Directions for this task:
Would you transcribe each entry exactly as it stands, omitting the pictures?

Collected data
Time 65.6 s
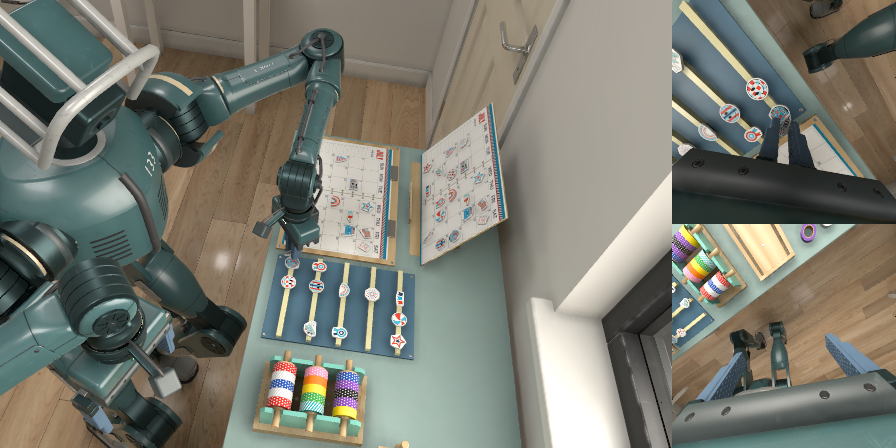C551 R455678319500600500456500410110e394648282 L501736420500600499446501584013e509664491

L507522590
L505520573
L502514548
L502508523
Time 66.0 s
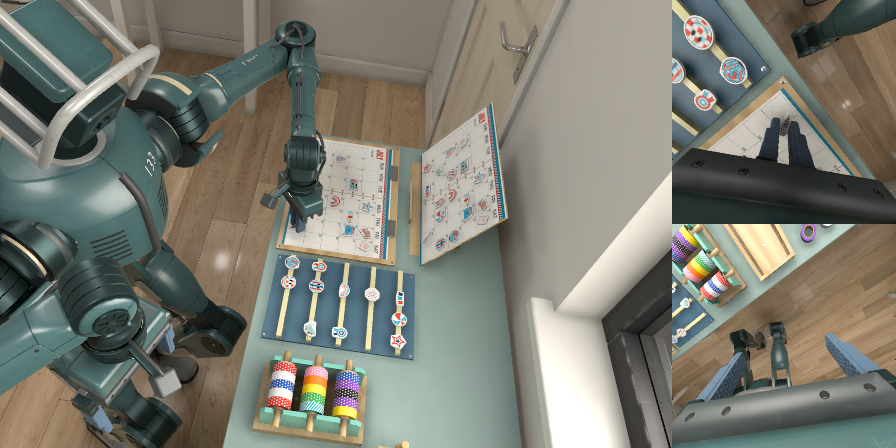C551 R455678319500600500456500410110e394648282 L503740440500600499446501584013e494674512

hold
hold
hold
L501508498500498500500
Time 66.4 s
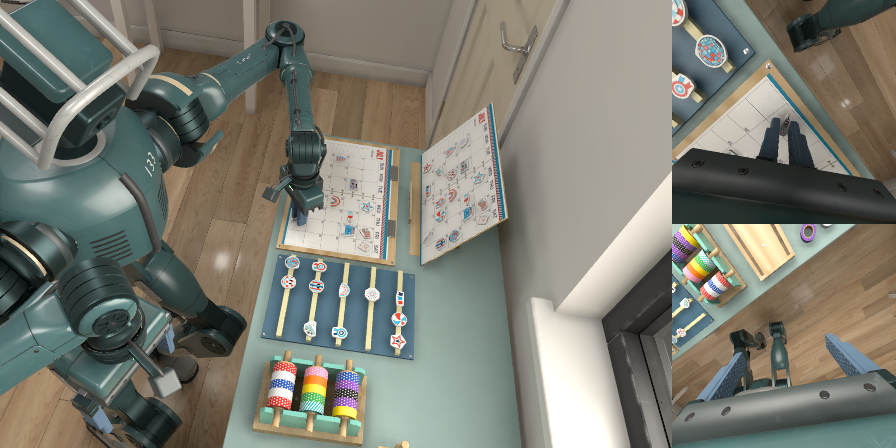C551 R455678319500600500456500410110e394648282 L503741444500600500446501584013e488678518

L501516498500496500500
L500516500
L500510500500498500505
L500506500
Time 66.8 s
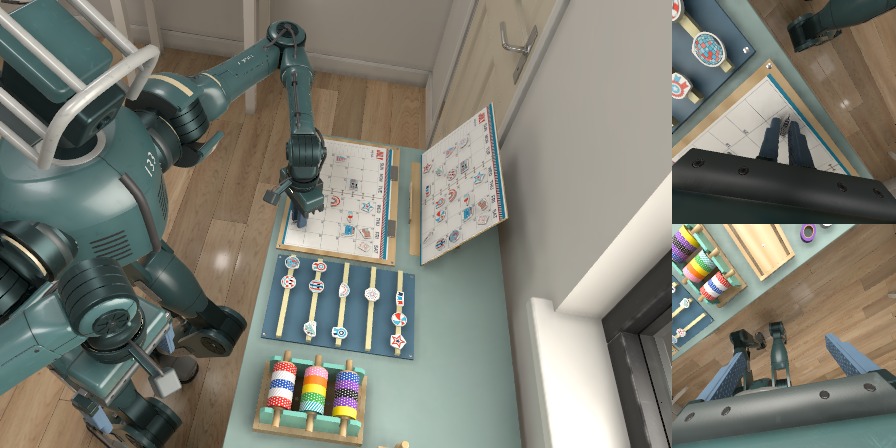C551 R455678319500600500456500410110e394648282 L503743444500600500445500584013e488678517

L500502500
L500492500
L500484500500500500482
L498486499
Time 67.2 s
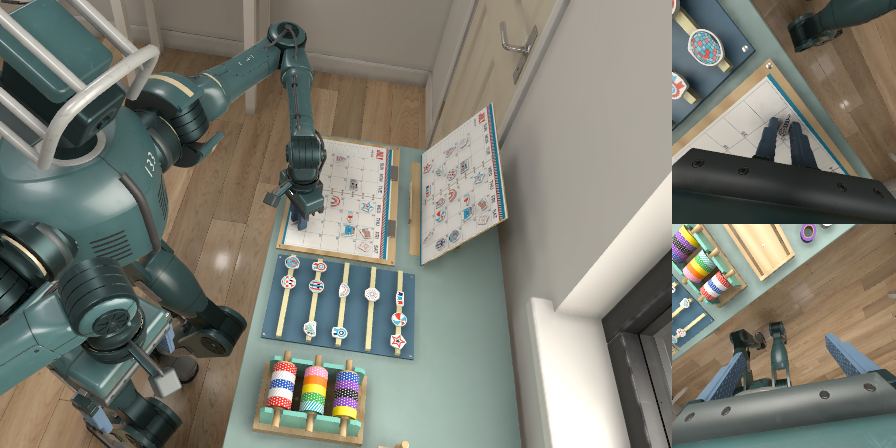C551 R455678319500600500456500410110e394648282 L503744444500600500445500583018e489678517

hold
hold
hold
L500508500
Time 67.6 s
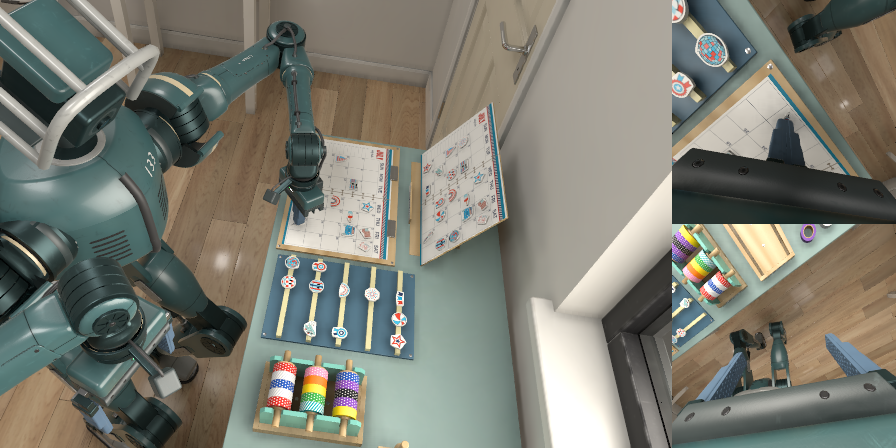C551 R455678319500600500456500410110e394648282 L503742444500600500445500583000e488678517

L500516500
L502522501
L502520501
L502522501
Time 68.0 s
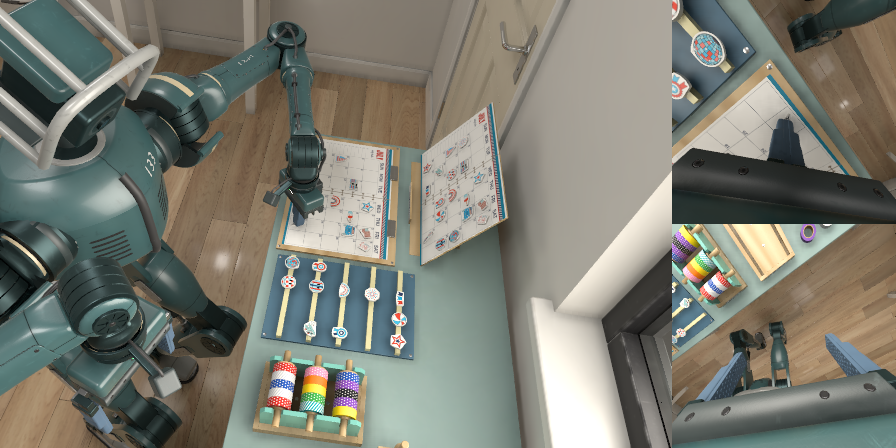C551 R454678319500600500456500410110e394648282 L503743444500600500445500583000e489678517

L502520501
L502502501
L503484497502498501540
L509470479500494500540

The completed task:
Time 65.6 s
C551 R455678319500600500456500410110e394648282 L501736420500600499446501584013e509664491

L507522590
L505520573
L502514548
L502508523
Time 66.0 s
C551 R455678319500600500456500410110e394648282 L503740440500600499446501584013e494674512

hold
hold
hold
L501508498500498500500
Time 66.4 s
C551 R455678319500600500456500410110e394648282 L503741444500600500446501584013e488678518

L501516498500496500500
L500516500
L500510500500498500505
L500506500
Time 66.8 s
C551 R455678319500600500456500410110e394648282 L503743444500600500445500584013e488678517

L500502500
L500492500
L500484500500500500482
L498486499
Time 67.2 s
C551 R455678319500600500456500410110e394648282 L503744444500600500445500583018e489678517

hold
hold
hold
L500508500
Time 67.6 s
C551 R455678319500600500456500410110e394648282 L503742444500600500445500583000e488678517

L500516500
L502522501
L502520501
L502522501
Time 68.0 s
C551 R454678319500600500456500410110e394648282 L503743444500600500445500583000e489678517

L502520501
L502502501
L503484497502498501540
L509470479500494500540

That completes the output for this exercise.